Mergers and acquisitions (M&A) transactions with virtual data rooms remain one of the main ways of developing and maintaining the competitiveness of companies in developed and emerging markets.
The Main Task in Organization of VDR for M&A Deals
Despite the growing interest in the efficiency of mergers and acquisitions in emerging markets, due to the limited availability of data, the study of transactions within individual developing countries has received relatively little attention. As a rule, the structure of synergy and the factors influencing the creation of its individual components are not studied.

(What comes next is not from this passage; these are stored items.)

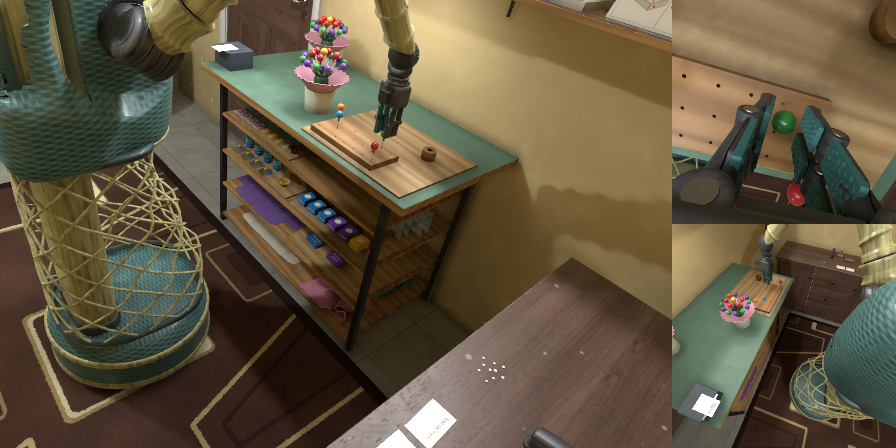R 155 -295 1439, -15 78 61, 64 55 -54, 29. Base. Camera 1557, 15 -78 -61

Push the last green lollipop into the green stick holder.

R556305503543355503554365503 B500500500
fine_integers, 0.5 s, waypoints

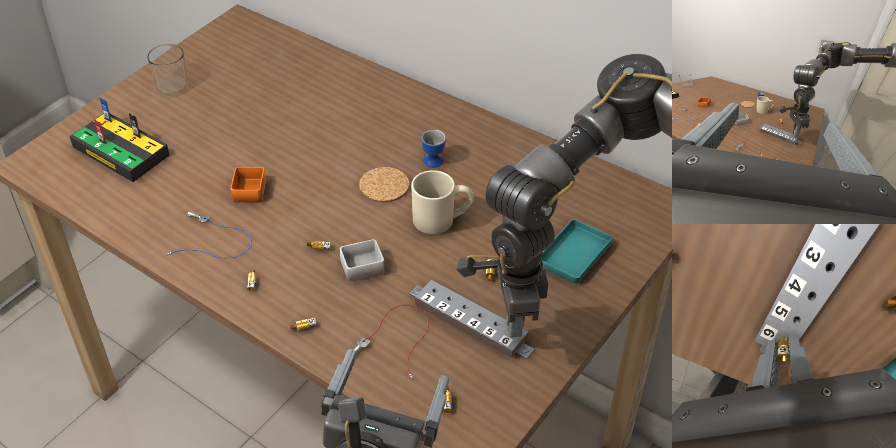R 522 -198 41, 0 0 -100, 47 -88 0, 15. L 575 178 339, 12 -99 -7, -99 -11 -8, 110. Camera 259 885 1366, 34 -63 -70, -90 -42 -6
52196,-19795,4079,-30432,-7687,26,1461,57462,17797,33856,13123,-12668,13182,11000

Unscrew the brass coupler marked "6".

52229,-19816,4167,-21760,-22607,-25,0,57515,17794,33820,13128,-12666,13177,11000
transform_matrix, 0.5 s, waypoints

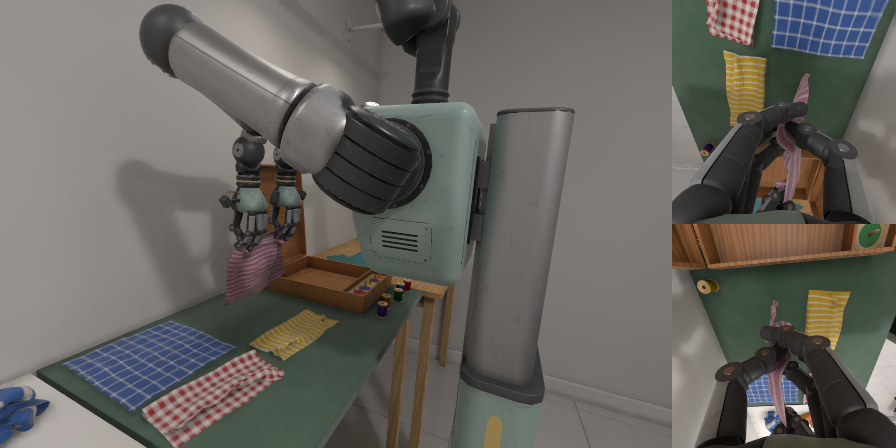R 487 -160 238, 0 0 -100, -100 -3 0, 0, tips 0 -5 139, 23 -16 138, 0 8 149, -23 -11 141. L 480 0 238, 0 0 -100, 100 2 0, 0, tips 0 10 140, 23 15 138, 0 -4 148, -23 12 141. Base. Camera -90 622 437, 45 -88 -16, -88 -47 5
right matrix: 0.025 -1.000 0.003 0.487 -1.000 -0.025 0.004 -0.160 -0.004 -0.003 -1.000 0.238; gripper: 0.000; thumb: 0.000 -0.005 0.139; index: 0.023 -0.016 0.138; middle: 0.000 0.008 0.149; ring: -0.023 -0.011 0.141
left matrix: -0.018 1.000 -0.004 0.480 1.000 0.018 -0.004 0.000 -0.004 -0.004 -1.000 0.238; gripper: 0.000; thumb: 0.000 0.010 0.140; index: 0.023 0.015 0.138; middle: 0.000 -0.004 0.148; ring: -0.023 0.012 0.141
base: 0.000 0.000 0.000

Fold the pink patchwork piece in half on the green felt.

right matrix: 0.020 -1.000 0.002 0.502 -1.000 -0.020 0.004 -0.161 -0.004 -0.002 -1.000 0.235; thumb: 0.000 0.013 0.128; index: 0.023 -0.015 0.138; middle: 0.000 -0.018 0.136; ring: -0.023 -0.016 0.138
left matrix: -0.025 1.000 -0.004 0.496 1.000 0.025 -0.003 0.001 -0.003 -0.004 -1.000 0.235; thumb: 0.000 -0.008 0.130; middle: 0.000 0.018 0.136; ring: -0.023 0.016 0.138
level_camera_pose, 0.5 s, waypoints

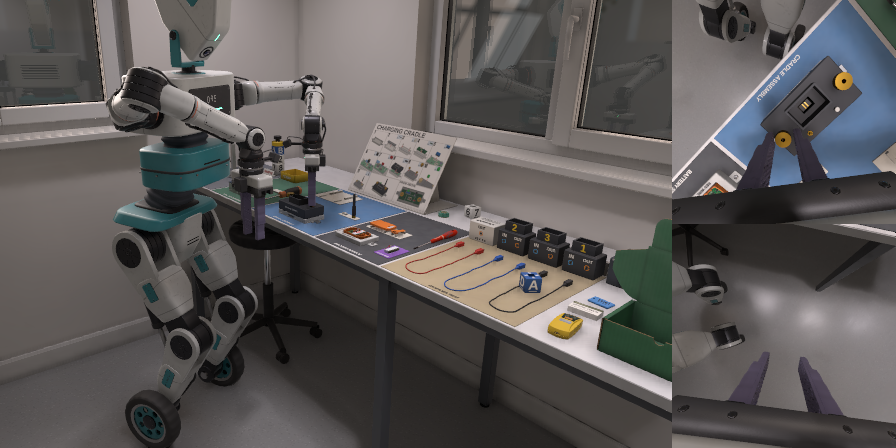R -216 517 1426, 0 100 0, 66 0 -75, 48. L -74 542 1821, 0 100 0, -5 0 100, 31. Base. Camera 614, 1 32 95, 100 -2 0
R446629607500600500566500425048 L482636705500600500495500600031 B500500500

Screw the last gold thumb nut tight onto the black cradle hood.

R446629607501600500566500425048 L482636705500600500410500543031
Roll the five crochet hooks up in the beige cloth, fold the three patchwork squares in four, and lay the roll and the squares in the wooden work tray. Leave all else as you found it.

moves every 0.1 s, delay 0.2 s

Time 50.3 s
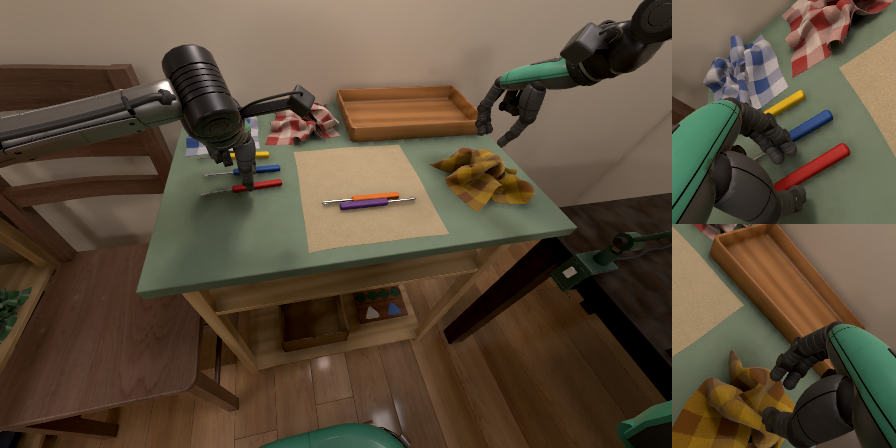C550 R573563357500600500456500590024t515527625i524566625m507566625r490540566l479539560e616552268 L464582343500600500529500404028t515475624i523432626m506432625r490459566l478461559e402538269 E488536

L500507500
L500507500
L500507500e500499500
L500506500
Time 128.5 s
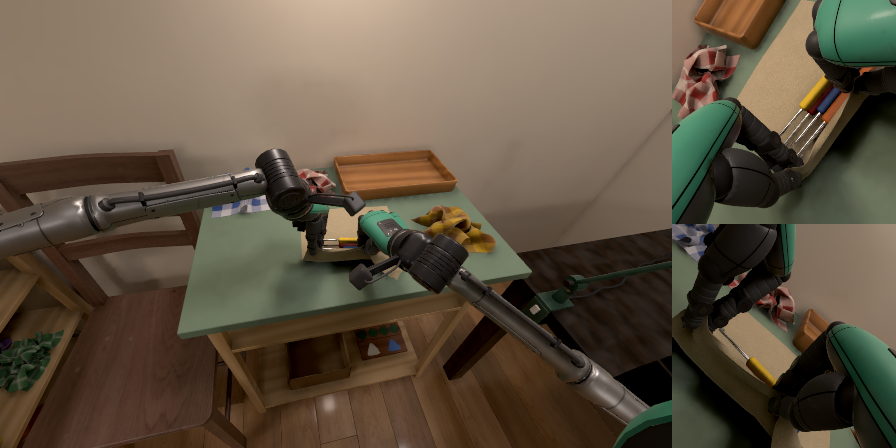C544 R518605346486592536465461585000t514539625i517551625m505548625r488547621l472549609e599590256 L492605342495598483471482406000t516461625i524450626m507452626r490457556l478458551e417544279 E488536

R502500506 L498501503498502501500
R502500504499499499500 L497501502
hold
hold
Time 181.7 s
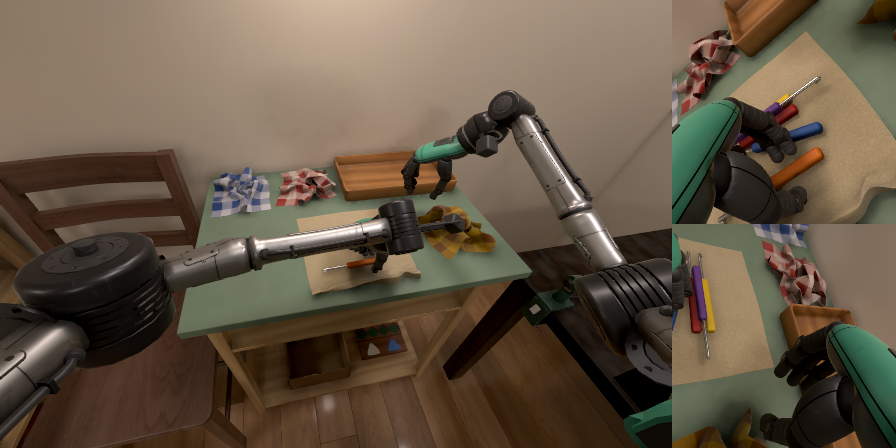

Thus, the analysis of the factors creating synergy and the assessment of its structure in domestic transactions are of considerable interest.
To prepare data room m&a, the following tasks are set:
- First, consider different ways of assessing the individual components of operational and financial synergies based on an analysis of the financial statements of the companies involved in the transaction.
- Secondly, to analyze the structure of synergy for individual periods of development of the M&A market.
- Third, on the basis of regression analysis, determine the most significant factors for creating synergy for domestic M&A transactions.
Some authors define merger solely as a voluntary change in the organizational and legal form of an organization, and takeover as a similar process carried out without the consent of the absorbed entity or forcefully on virtual-dataroom.org. A merger is a combination of two or more organizations that decide to combine their property, assets, liabilities in common interests in order to increase efficiency, profitability, sometimes to reduce competition; unlike a takeover, a merger takes place with the consent of the parties. As a result of the merger, a new company is created, in which all the property of the companies is included.
Synergy in Preparing the Online Data Room for M&A Deals
Synergy in the case of M&A deals is usually understood as the added value created as a result of the merger of the two companies, which opened up new opportunities for the combined company that was not available to companies separately and increased its competitiveness. In the literature, there are two main types of synergy – operational and financial.
Operating synergies enable companies to improve cost efficiency or increase operating profit from existing assets. Two main types of operational synergies are quantified. First, there are economies of scale that come from the post-takeover enlargement and lower unit costs. Secondly, the strengthening of the market position, which occurs when the large players in the industry unite. The deal results in less competition and an increase in the market share of the combined company. The company is expected to respond to reduced competition by raising prices for key products or services in order to increase revenue.
Financial synergies include tax advantages, new investment opportunities for leveraging free cash, and increased stability in the company’s cash flows. Three main types of financial synergies are quantified:
- tax savings that arise when the merger uses tax considerations to offset the accumulated losses of one of the companies and reduce the amount of future income taxes;
- new investment opportunities (investment opportunities) that arise from the implementation of profitable projects that companies could not implement one by one;
- increasing debt capacity. Debt capacity increases if the company’s future cash flows after the M&A become more stable and predictable. This type of financial synergy manifests itself in the reduction in the value of the company’s debt after the transaction.